A dependency veering off in a direction you don't like is one of the risks of using someone else's code instead of writing it yourself. Cargo makes it easy to use forked dependencies, and forking a dependency is almost always less work than if you'd never used it and written the code yourself from the beginning. (And to be clear this is only a problem for future evolution; a crate author cannot remove or modify an already-published version of their crate.)

[marginalia_nu]

This is still fairly short sighted. Websites shut down, large websites with big storage demands are especially vulnerable to attrition. Who wants to pay the mounting bill for keeping decades of revisions of historical rust packages online?

I can grab the kernel sources from 1997 and build them today. Will I be able to build rust code from 2022 in 2047, because the 1997 kernel will still build at that date.

[pdw]

"I can grab the kernel sources from 1997 and build them today."

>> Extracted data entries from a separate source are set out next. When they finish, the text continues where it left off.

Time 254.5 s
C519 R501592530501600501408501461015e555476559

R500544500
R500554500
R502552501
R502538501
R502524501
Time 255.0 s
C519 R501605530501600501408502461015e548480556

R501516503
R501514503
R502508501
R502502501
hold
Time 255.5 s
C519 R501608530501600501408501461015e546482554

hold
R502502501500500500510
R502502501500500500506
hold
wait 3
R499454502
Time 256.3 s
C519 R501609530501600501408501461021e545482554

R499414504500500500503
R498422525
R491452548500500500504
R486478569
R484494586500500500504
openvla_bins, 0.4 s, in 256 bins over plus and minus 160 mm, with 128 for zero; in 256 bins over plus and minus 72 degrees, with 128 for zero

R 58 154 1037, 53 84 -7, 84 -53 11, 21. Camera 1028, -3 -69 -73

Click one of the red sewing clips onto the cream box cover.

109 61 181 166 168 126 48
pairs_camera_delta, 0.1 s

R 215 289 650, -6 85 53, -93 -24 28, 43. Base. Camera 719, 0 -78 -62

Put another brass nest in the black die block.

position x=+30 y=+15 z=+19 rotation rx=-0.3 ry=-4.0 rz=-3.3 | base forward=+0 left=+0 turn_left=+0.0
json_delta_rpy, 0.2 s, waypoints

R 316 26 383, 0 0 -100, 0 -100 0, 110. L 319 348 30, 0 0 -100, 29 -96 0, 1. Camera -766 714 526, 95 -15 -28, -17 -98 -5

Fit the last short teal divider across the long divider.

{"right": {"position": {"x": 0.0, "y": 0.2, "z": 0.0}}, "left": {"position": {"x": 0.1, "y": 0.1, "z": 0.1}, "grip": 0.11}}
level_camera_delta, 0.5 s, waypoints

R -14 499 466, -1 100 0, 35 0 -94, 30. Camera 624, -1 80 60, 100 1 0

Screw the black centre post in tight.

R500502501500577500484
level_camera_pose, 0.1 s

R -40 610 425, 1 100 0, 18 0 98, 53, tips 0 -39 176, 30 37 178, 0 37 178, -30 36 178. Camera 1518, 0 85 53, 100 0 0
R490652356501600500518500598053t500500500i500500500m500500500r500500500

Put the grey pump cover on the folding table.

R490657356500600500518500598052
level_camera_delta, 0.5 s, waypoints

Where would you be grabbing it from? ...From a website? "Websites shut down, large websites with big storage demands are especially vulnerable to attrition. Who wants to pay the mounting bill for keeping decades of revisions of historical Linux kernels online?"

[humanrebar]

You make a copy, store it on your medium if choice, and put it in a filing cabinet. I gather that certain organizations use magnetic tape backups for especially important data. For some organizations and individuals, kernel source code could be that important.

[marginalia_nu]

From <https://mirrors.edge.kernel.org/pub/linux/kernel/>?

It's easy enough to keep your own website up as long as you want to, the liability is other projects and services, especially when the scope of those services is "archive everything for everyone forever".

[varajelle]

> I can grab the kernel sources from 1997 and build them today.

Can you? Do they still compiler with current compiler? You'll probably need to find a compiler of that time... And also all the interpreter for all the build scripts. Was that using bash or some old Perl? Maybe something more esoteric like m4 or tcl?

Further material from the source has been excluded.